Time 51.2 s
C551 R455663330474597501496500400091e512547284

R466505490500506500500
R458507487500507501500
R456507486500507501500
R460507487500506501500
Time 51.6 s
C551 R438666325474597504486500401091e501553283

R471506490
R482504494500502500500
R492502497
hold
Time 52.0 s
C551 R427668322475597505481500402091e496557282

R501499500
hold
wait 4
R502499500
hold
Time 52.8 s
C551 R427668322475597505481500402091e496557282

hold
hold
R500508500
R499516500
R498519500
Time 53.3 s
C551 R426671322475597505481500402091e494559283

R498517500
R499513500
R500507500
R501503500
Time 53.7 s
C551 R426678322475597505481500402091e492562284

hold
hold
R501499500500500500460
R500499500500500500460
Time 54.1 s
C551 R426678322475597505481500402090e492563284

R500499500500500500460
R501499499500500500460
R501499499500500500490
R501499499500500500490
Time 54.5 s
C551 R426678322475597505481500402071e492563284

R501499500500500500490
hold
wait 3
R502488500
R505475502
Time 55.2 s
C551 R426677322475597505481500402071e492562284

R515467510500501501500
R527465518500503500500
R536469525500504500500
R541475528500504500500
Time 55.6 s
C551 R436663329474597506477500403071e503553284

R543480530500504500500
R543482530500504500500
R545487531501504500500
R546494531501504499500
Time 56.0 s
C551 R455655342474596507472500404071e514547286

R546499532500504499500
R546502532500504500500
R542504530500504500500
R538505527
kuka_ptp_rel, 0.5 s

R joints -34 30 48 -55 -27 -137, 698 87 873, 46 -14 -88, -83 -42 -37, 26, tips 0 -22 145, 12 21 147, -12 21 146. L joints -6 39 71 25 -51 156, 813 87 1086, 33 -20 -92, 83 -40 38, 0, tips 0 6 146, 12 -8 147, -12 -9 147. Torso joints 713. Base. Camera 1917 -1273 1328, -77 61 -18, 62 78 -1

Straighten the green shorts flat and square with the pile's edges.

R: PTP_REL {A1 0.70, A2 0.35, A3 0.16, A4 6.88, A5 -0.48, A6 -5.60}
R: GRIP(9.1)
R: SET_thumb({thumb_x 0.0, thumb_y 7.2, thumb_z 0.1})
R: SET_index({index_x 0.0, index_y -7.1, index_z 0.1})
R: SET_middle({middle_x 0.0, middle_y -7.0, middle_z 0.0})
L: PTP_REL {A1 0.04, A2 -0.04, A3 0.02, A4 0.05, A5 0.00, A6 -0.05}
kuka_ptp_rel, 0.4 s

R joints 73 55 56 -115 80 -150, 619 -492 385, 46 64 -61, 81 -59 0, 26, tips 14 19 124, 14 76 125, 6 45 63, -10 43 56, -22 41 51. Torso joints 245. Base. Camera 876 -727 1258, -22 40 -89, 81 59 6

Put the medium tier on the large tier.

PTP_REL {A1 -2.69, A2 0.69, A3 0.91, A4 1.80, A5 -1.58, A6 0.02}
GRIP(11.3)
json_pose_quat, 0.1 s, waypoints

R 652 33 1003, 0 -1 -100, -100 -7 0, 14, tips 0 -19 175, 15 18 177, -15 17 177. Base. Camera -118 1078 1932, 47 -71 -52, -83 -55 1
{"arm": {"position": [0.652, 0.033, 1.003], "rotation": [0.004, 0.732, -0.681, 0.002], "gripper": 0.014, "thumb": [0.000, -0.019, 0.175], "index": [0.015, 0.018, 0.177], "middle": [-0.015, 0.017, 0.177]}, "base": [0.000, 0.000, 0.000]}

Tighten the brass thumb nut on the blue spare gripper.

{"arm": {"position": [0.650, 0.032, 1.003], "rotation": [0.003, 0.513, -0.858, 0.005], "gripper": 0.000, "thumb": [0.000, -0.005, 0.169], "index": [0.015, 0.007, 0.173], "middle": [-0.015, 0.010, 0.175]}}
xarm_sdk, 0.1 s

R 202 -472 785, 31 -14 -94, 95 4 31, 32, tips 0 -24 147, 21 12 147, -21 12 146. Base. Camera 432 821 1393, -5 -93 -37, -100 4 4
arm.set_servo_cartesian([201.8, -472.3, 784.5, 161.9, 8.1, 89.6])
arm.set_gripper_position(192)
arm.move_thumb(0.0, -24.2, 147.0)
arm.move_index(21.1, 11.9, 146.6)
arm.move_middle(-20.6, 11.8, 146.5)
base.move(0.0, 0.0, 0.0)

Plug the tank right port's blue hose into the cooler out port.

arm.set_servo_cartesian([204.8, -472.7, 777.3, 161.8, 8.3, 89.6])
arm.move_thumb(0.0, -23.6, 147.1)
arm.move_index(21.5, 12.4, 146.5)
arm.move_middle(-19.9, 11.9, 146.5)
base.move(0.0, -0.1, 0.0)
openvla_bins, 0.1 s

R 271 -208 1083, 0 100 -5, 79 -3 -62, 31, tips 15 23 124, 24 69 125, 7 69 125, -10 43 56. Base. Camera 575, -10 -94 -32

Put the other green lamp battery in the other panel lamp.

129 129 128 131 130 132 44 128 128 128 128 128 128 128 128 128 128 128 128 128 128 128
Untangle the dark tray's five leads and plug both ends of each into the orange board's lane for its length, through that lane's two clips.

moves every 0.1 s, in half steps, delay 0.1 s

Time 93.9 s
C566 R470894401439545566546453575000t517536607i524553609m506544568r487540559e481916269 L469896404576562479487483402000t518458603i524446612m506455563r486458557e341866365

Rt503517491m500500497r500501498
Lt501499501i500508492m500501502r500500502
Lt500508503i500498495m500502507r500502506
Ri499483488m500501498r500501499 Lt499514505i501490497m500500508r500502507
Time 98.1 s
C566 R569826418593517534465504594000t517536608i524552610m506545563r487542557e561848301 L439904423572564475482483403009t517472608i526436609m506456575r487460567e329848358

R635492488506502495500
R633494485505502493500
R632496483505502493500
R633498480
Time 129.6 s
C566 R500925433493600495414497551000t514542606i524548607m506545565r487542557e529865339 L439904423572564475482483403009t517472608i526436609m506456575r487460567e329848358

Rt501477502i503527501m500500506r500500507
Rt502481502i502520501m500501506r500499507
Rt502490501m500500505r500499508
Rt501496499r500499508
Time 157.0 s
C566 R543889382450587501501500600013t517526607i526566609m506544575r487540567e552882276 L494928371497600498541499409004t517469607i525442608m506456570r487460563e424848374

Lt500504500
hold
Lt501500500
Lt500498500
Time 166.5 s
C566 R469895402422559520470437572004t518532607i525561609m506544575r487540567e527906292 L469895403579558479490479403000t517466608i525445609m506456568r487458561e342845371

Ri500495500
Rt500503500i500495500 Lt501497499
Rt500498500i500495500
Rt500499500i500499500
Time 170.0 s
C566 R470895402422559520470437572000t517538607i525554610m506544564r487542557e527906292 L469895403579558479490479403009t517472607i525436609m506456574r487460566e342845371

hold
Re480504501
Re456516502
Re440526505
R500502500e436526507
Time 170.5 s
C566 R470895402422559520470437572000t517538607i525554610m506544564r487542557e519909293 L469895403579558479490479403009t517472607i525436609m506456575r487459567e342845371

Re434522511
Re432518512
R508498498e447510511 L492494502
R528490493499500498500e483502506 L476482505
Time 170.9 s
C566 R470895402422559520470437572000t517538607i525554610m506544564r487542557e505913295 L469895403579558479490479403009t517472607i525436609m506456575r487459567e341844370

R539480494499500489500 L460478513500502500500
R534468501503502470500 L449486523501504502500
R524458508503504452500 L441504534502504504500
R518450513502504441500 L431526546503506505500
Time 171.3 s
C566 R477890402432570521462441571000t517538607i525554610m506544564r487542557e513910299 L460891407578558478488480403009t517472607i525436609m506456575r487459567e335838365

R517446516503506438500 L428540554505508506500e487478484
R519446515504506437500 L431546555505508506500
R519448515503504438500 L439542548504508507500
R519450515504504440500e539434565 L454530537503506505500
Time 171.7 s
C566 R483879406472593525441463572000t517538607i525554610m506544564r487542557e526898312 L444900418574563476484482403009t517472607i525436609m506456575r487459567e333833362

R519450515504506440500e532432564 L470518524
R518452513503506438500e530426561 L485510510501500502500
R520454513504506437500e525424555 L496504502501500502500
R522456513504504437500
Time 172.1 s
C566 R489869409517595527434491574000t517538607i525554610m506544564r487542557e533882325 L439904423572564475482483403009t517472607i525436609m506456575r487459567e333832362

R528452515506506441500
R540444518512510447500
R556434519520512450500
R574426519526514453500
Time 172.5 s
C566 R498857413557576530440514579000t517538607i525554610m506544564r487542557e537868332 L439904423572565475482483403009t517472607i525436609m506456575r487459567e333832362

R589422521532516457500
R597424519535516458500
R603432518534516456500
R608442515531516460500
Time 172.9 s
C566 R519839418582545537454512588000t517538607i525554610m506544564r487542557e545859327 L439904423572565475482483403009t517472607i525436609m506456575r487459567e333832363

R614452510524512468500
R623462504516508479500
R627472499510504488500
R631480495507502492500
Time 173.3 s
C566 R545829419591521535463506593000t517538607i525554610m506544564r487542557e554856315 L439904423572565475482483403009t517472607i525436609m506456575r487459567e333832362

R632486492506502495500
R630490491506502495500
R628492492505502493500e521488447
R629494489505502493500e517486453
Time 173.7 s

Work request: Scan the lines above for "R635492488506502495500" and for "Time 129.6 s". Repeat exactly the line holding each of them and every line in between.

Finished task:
R635492488506502495500
R633494485505502493500
R632496483505502493500
R633498480
Time 129.6 s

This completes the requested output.